Zehn Minuten später saßen die beiden Kriminalbeamten mit uns an dem langen holz Esstisch von uns und sahen uns weiterhin mit diesen Mix-Ausdrücken an. Die Polizistin fing dann endlich an zu reden. „Mister und Miss Petrova es fällt mir schwer das nun sagen zu müssen aber es gab einen Terroranschlag in dem Gebäude, in dem Mariana Petrova arbeitet. Das besagte Hochhaus ist ohne jegliche Ahnung von irgendjemandem urplötzlich vor zwei Stunden explodiert. Es waren nur sehr wenige dabei, die überlebt haben und das auch nur mit schlimmsten Verletzungen. Ihre Frau beziehungsweise Mutter ist leider Gottes Willen nicht unter ihnen. Sie ist von uns gegangen. Unser Beileid."

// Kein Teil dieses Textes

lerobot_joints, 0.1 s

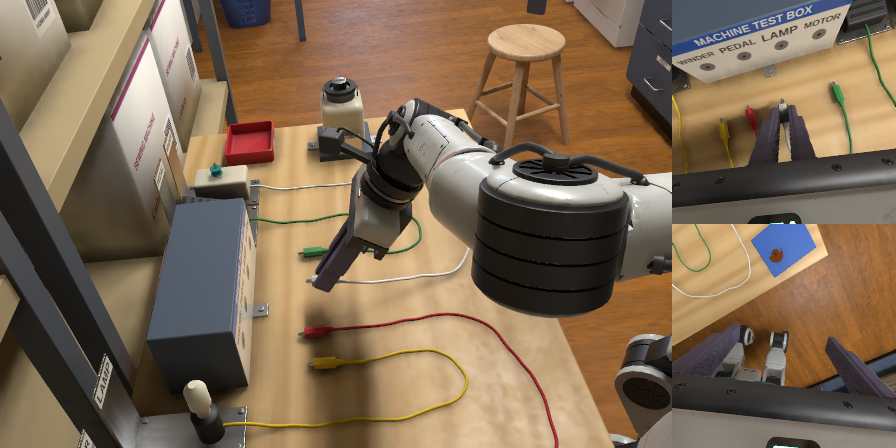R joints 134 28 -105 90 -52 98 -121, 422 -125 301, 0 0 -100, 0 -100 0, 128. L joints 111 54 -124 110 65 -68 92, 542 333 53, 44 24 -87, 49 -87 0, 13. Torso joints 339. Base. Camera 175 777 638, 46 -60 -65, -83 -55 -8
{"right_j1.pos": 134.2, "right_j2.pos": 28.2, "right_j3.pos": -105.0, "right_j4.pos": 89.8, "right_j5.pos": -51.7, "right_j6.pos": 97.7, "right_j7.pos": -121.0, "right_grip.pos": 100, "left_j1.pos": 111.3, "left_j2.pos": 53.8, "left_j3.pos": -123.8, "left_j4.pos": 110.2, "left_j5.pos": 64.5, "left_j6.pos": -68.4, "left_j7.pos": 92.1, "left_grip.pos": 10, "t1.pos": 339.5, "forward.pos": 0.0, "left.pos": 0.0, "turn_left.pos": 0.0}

Und ab diesen Worten stürzte alles in mir ab.

Ich hörte nichts mehr.
Ich sah nichts mehr.
Ich spürte nichts mehr.
Ich roch nichts mehr.
Ich schmeckte nichts mehr.

Alles übrige war von einer Sekunde auf die andere Schmerz. Das kann doch alles nicht wahr sein! Das darf nicht so ausgehen! Die ganze Situation hier muss ein Traum sein. Ja! Denn unmöglich ist das wichtigste in meinem Leben gerade vor zwei Stunden in Luft aufgegangenen.

Die Unbeholfenheit überkam mich wie eine rasante Müdigkeit. Ich fühlte mich, als ob mir der Boden unter den Füßen weggerissen worden war. Eine unbeschreibliche Leere durchzog mich, und die Trauer wog in unaufhörlichen Wellen über mich hinweg. Es war, als hätte jemand das Licht in meinem Leben ausgeknipst, und ich befand mich in einer düsteren, erdrückenden Dunkelheit.

Die Welt schien plötzlich so kalt und unbarmherzig. Ich konnte es einfach nicht fassen, dass meine Mutter, die immer für mich da gewesen war, jetzt nicht mehr in meinem Leben sein würde. Die Erinnerungen an all die Momente, die wir gemeinsam geteilt hatten, überfluteten mich und brachten sowohl Trost als auch zusätzliche Schmerzen. Die Gedanken an all die ungesagten Worte und ungelebten Augenblicke, die uns jetzt für immer verwehrt blieben, schnürten mir die Kehle zu. Es fühlte sich an, als hätte mir jemand einen Teil meines Herzens herausgerissen, und ich fragte mich, wie ich jemals ohne ihre Liebe und Unterstützung weiterleben sollte.